How to get a group of names all with the same first letter from an alphabetically sorted list?

I was wondering what is the best way to get a group of names given the first letter. The present appl开发者_JAVA百科ication I am working in is in javascript, but I had a similar problem in another language sometimes ago. One idea I have thought of would be to do a binary search for the end of the names from a particular letter and then do another binary search for the beginning. Another idea was to take the ratio of of the distance of the given letter from the beginning and applying that ratio to find where to start the search. For example if the letter was 'e' then I would start start a quarter of the way through the list, and do some kind of search to see how close I am to the letter I need. The program will be working with several hundred names so I really didn't want to just do a for loop and search the whole thing. Also, I am interested what kind of algorithms for this are out there?

Both your approaches have their advantages and disadvantages. Binary search gives exactly O(log(N)) complexity, and your second method will give approximately O(log(N)) with some advantage for uniform distribution of names and possibly disadvantage for another type of distribution. What is better is up to your needs.

One big improvement I can propose is to index character positions while creating names list. Make simple hash map with first letters as keys and start positions as values. It will take O(N), but only once, and then you will get exact position for each letter in a constant time. For JavaScript you can do it, for example, while loading data to the page, when you walk trough the list anyway.

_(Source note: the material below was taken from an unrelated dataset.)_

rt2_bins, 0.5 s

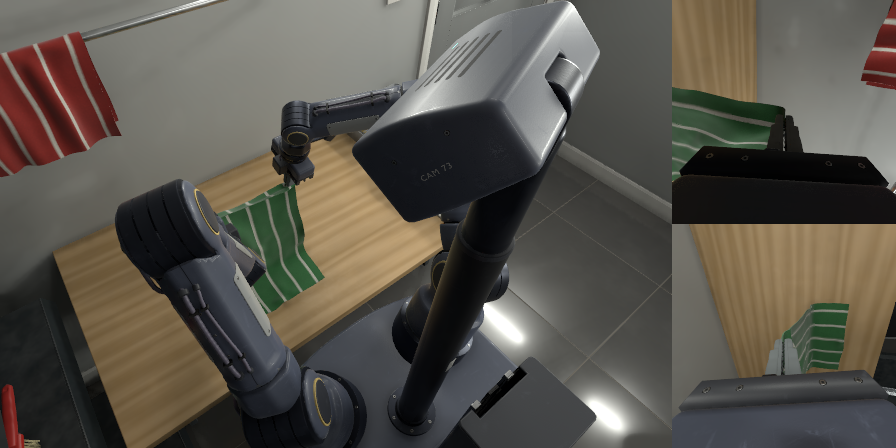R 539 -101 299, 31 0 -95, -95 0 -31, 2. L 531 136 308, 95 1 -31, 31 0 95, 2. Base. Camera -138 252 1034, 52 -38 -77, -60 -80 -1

Guys I think we could use an approach similar to count sort.We could create an array of size 26 .This array would not be an normal array but would be an array of pointers to linked list which has the following structure.

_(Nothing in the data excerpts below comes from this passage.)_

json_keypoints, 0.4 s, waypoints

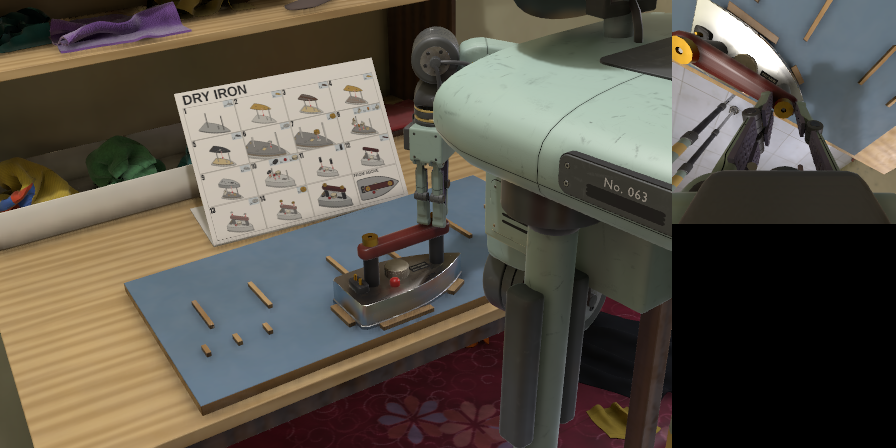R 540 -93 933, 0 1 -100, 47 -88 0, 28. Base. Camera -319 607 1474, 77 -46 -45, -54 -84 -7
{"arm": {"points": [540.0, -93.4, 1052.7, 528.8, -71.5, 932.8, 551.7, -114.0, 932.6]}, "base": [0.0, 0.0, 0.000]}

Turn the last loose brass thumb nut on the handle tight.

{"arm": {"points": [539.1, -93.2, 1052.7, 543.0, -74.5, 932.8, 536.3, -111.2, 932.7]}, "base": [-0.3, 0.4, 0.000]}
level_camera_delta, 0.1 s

Struct node { char *ptr ; struct node *next; };

struct node * names[26]; //Our array.

Now we would scan the list in O(n) time and corresponding to the first character we could subtract 65 (if ASCII value of letter is in the range 65 - 90).Guys i am subtracting 65 so as to fix the letter in 26 sized array. At each location we could create a linked list and can store the corresponding words in that location.

Now suppose if we want to find all letters that begin with D we could directly do to array location 3(No need to apply hash function again) and then traverse linked list created till null is reached.

And what i think space complexity required in hashing would be same as that of above but hashing would also involve computing hash function every time when we want to insert or search for words beginning with same letter.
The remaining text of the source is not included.